Do I Want to Be Frustrated or Fulfilled?
Yet another shared, “I am the foremost to realize I react wrongly all the stinkin’ time and I hate it. But I’ve learned through our whole ordeal to repent quickly, turn from it, learn from it, and do my very best (with the grace of God alongside me) to change. The turning point for me came when I realized that regardless of what action [my wife and others] took, my response was my responsibility and that until I could digest that and make it part of my approach to life and to marriage and offense, I was going to find myself more and more frustrated and unfulfilled. I pray all of us cherish this truth and make it part of our approach to every meaningful relationship in life.”
Does This Let the Other Person Off the Hook?
A husband commented, “I’m old enough now and have experienced enough pain to realize that my response is purely my responsibility. It doesn’t mean that [my wife] doesn’t need to make adjustments as well. It doesn’t mean that [my wife] is perfect and always responds the right way either. It doesn’t mean that [my wife] doesn’t have things she needs to work on too. But at the end of the day, friends, our response is our responsibility . . .”

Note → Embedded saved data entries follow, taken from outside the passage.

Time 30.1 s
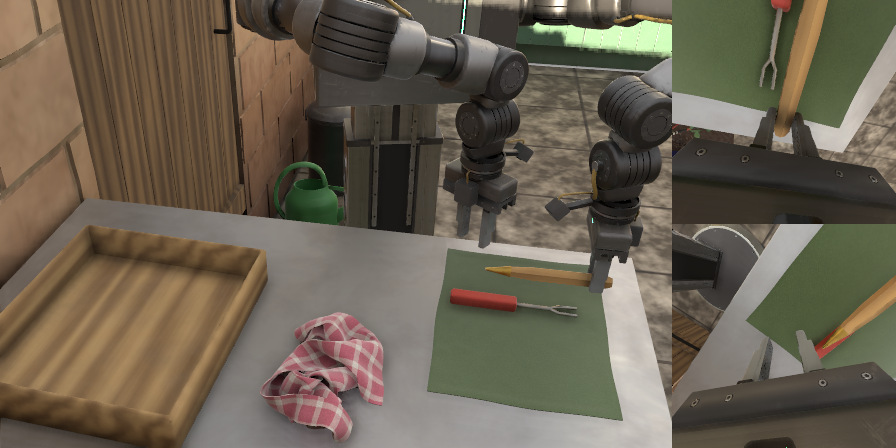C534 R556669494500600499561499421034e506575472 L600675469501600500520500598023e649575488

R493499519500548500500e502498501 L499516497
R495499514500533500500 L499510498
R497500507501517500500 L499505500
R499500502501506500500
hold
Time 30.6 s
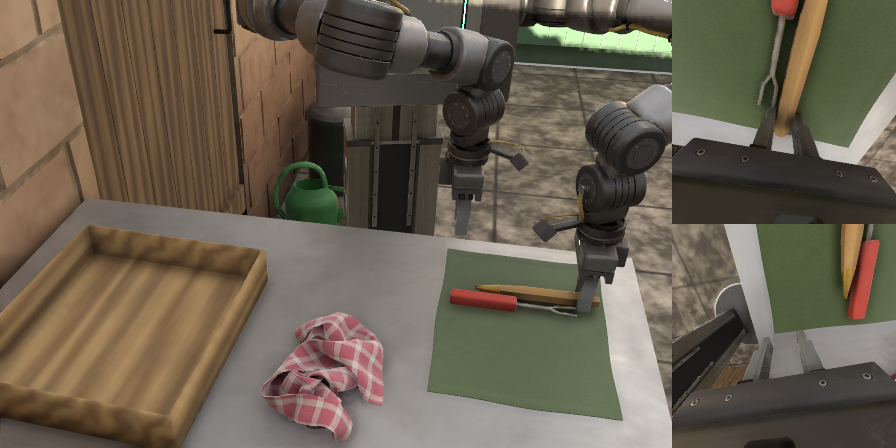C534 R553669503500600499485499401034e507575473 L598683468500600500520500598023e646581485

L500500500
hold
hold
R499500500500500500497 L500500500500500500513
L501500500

We Still Confront Others but with a Responsible Response
We still need to deal with other people’s sinful reactions, but we do so responsibly.
A woman wrote, “If you are a Christian, think hard about the applications of this statement in your life: ‘My response is my responsibility.’” She then illustrated this with her husband. “I love my husband. He’s a pretty awesome guy. A few weeks ago [my husband] told me about a situation at work where someone got in his face about a work-related issue and forcefully said un-respectful and un-appreciated things to [my husband]. Obviously, something else was currently going on in the man’s heart and he just needed to vent and [my husband] was there. [My husband] could have fiercely negated everything said, put the responsibility of the situation back on the man involved and turned heel. He said everything in him wanted to. He had a right to yell back. He had an understandable right to make the dude look bad. Instead he simply and calmly said, ‘I have never spoken to you in a disrespectful manner. I have always treated you professionally and with respect, and I ask that you do the same with me.’ The guy threw up his hands and walked away. Where [my husband] works they see that he is a Christian. I read a great quote yesterday that ‘out of one hundred people, one person will read the Bible, but ninety-nine will read the Christian.’”
Now that is a challenge for all of us!
- Do you agree with those who wrote in saying that “My response is my responsibility” is applicable in every area of life? What areas in your life do you see it most applicable today?
- Someone wrote, “Nobody can make me not do what God has called me to do.” Do you agree or disagree? Explain.
- “If we say we have His mercy, His compassion, His forgiveness, His love and His kindness then we should show it to our spouse, friend, family member or co-worker.” What are your thoughts on this gut-punching statement?
- In the final story told about the man who chose to respond with love to his coworker, who responded by throwing up his hands and walking away, what do you imagine may have been going through the coworker’s mind at the man’s response?